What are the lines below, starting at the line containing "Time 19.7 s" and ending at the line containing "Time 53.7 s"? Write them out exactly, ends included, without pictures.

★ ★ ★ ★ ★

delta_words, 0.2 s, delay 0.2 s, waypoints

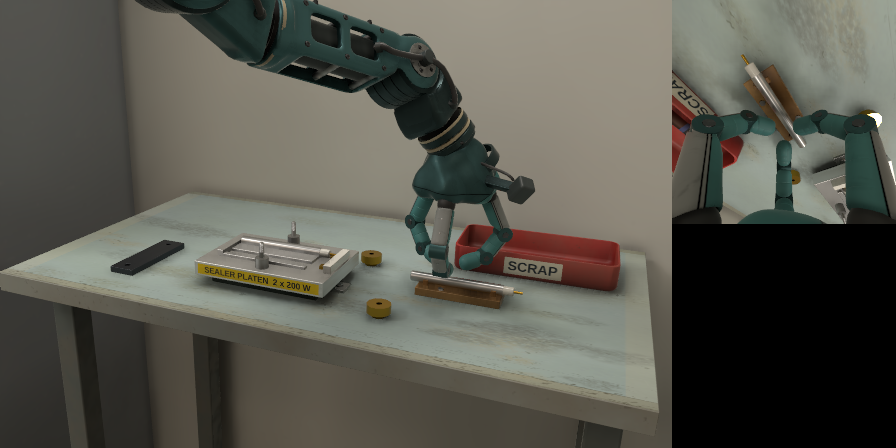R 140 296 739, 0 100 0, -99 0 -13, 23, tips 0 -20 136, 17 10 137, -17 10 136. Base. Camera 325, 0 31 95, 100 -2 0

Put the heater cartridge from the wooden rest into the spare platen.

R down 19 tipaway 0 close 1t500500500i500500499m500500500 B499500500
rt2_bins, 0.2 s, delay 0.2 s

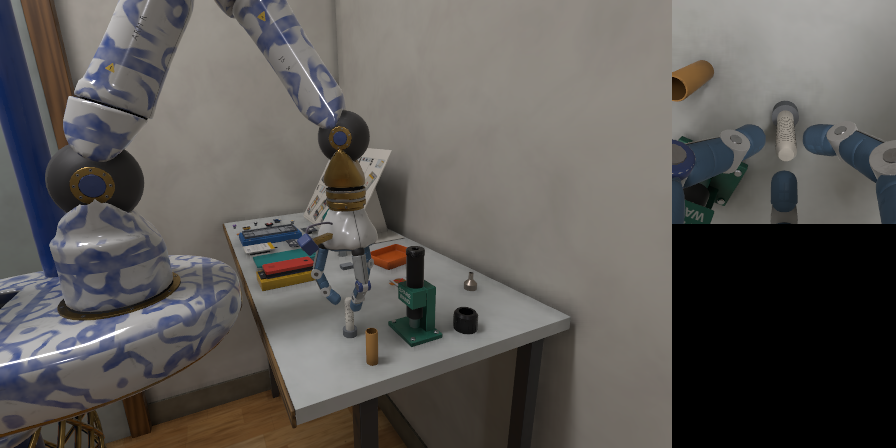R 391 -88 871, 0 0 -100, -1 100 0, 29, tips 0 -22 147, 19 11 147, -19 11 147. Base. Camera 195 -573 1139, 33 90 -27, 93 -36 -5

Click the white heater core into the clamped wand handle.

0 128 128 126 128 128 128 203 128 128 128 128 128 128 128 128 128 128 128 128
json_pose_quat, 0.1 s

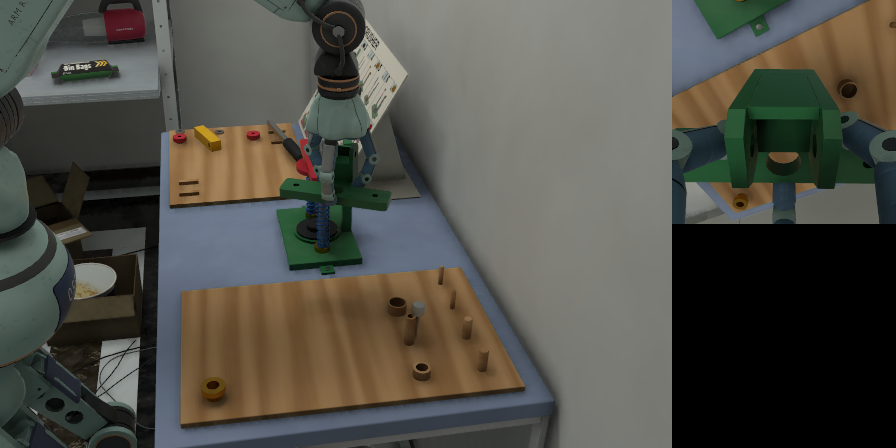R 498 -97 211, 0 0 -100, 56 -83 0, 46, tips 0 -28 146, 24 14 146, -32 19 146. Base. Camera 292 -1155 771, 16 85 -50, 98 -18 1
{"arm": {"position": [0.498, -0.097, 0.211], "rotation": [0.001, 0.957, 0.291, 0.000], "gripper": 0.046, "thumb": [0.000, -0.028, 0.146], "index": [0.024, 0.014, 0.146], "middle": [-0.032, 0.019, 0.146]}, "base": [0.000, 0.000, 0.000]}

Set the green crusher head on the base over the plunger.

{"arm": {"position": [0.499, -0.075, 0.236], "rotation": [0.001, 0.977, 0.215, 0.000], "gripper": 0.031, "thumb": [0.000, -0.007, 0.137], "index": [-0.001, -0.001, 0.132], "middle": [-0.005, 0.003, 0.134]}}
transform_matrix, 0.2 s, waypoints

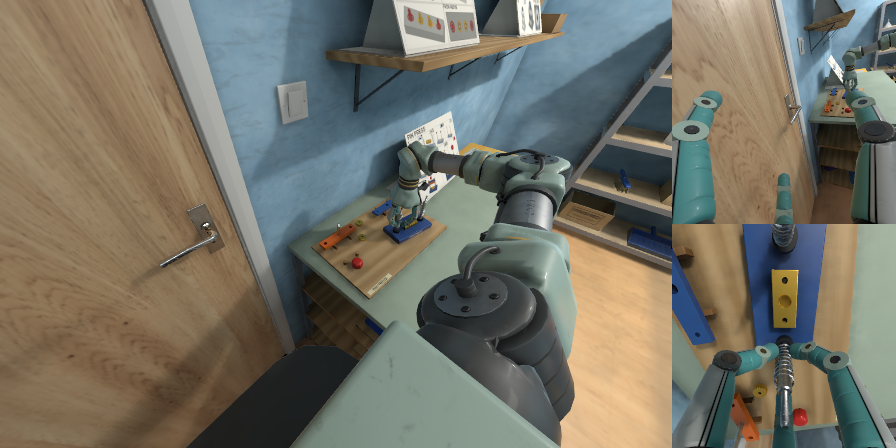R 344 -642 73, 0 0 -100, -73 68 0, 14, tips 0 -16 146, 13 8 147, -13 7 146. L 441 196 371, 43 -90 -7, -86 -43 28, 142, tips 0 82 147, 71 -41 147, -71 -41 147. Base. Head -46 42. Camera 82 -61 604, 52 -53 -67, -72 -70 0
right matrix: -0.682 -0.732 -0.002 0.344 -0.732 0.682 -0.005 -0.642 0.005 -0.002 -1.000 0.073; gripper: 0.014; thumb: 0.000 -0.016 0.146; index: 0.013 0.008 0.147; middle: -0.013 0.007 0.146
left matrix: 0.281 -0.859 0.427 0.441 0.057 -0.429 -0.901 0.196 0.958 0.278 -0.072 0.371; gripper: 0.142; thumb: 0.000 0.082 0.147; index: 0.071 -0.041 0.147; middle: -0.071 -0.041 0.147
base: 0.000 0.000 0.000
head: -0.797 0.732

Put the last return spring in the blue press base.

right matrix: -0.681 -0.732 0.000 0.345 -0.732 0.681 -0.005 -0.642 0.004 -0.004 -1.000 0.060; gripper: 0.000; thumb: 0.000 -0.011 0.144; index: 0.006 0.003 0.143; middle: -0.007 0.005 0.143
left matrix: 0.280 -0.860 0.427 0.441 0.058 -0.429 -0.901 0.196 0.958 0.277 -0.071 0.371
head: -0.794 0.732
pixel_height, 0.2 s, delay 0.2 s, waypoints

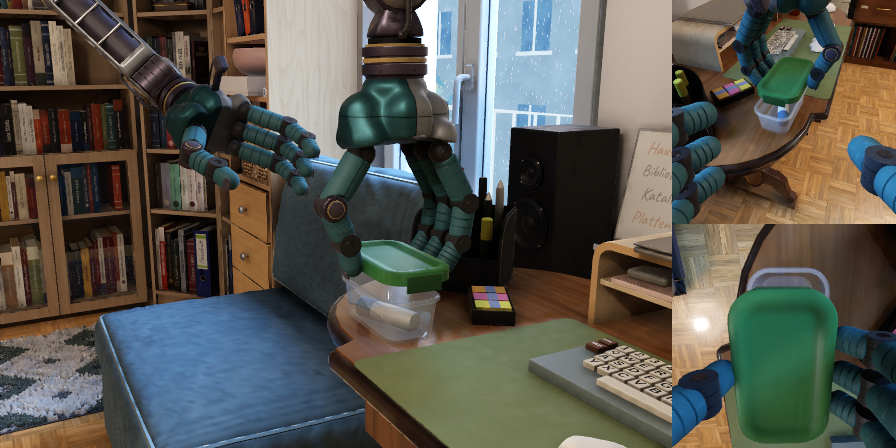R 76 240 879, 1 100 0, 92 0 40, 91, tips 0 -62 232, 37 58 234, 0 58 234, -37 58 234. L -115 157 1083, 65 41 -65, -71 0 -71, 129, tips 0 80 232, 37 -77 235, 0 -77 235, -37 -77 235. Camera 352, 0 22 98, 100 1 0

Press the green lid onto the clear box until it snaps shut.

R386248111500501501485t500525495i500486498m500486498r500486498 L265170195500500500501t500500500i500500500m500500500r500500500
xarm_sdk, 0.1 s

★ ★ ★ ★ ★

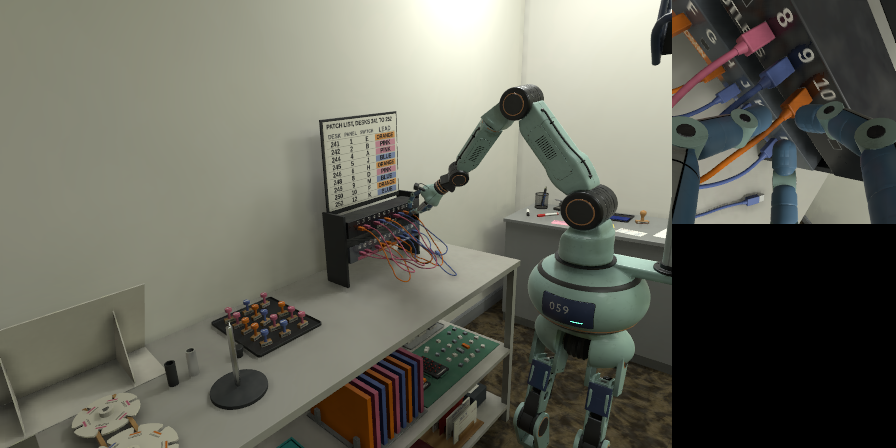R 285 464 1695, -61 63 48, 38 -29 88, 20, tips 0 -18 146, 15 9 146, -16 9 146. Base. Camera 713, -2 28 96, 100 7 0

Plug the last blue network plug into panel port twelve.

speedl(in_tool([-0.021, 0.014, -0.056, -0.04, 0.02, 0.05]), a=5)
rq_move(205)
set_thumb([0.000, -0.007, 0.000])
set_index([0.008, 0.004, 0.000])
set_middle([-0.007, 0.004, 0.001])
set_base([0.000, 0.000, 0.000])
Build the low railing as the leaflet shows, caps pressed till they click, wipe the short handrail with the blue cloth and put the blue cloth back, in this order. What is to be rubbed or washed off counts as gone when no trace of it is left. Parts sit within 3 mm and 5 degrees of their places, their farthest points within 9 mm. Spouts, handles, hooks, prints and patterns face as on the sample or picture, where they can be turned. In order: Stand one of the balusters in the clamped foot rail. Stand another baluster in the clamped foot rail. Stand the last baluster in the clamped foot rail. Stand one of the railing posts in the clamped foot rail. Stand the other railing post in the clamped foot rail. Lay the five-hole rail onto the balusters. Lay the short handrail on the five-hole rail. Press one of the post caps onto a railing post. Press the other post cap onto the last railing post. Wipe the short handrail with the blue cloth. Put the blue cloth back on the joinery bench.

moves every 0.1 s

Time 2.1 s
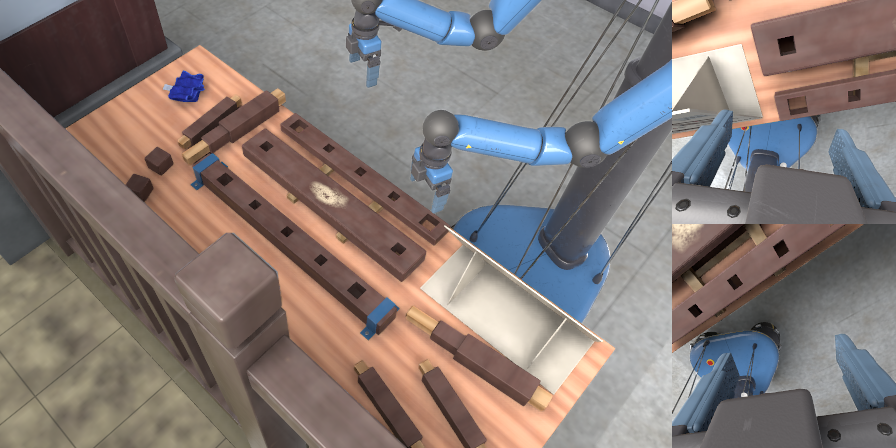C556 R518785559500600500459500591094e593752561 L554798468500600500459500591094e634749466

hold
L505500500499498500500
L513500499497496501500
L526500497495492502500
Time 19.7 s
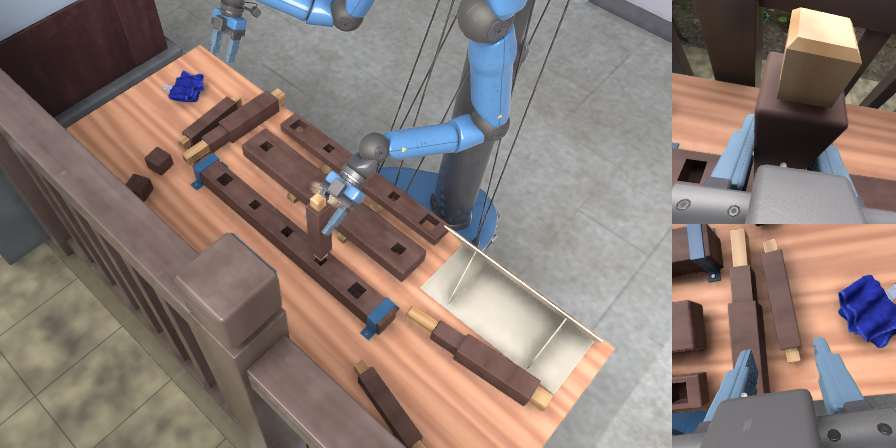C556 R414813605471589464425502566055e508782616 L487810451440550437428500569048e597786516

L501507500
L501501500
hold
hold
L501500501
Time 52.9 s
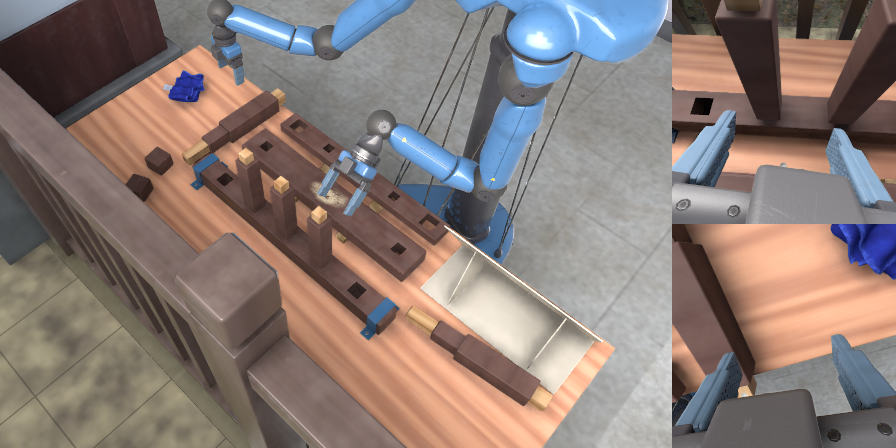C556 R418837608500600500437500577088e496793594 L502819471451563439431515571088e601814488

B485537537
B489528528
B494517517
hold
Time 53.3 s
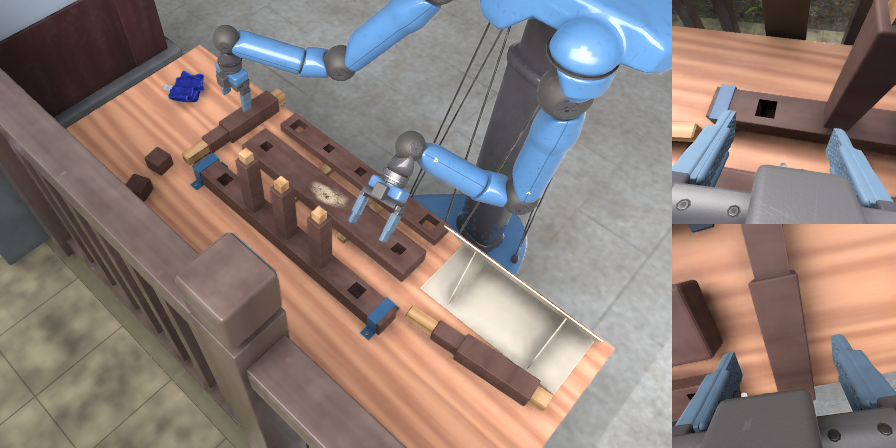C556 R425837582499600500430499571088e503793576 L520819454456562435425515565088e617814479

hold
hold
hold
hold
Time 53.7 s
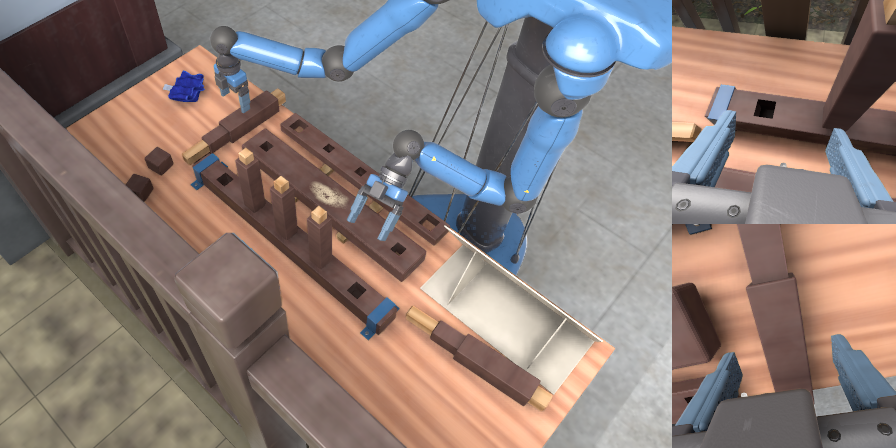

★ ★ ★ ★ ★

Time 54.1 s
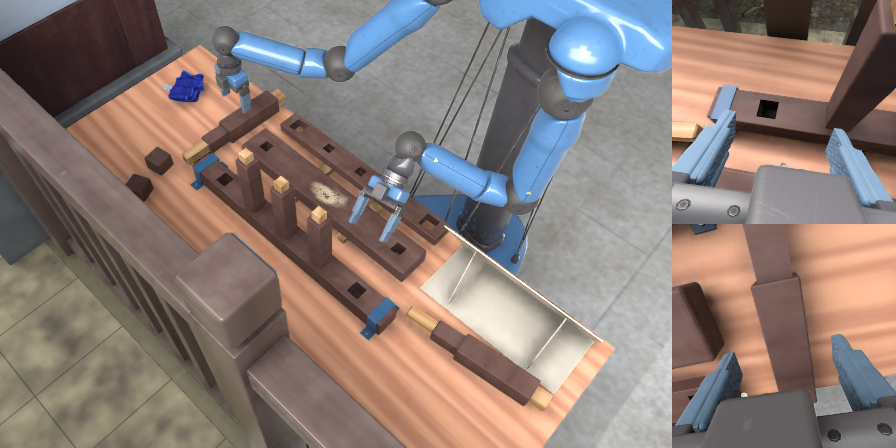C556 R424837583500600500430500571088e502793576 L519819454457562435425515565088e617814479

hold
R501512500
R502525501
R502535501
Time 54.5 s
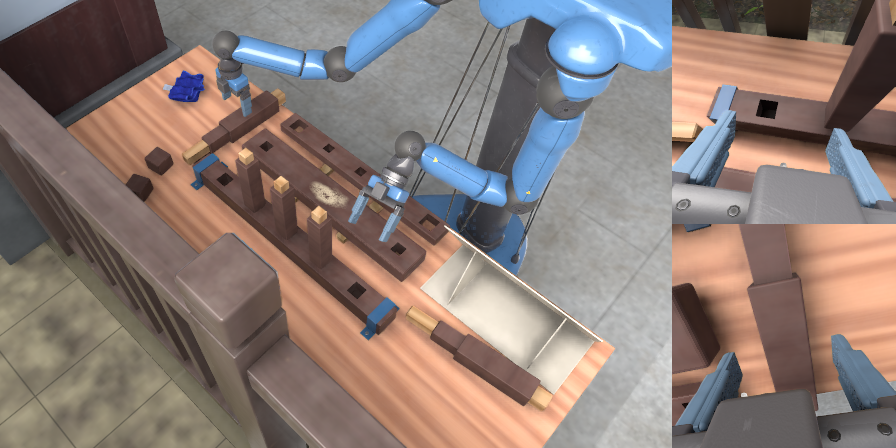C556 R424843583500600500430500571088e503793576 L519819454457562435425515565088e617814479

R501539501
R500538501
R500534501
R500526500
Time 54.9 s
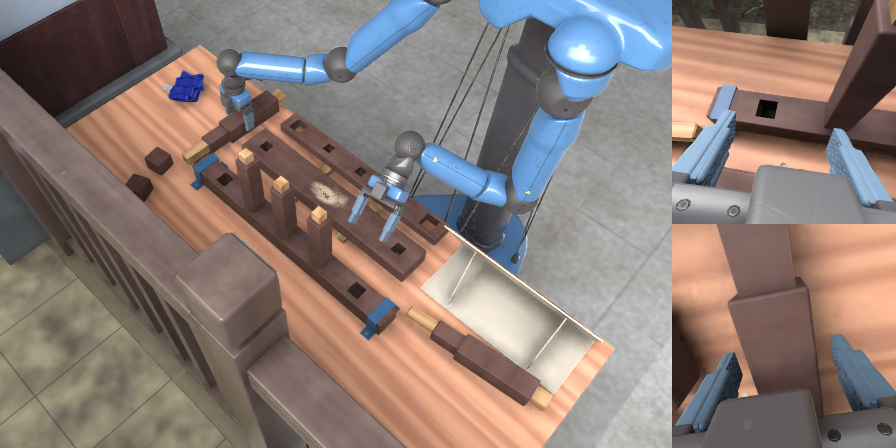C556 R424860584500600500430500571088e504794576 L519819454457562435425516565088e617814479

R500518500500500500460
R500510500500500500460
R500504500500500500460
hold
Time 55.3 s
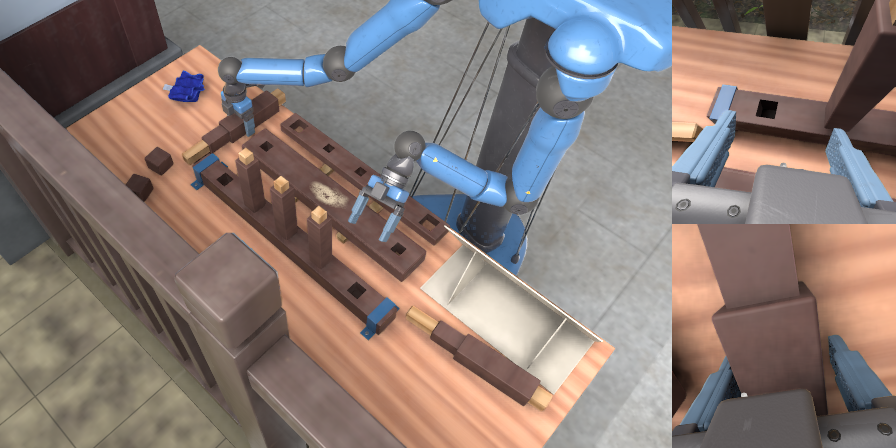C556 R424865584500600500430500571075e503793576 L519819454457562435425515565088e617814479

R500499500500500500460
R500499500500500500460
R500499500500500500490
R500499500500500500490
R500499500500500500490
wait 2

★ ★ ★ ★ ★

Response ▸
Time 19.7 s
C556 R414813605471589464425502566055e508782616 L487810451440550437428500569048e597786516

L501507500
L501501500
hold
hold
L501500501
Time 52.9 s
C556 R418837608500600500437500577088e496793594 L502819471451563439431515571088e601814488

B485537537
B489528528
B494517517
hold
Time 53.3 s
C556 R425837582499600500430499571088e503793576 L520819454456562435425515565088e617814479

hold
hold
hold
hold
Time 53.7 s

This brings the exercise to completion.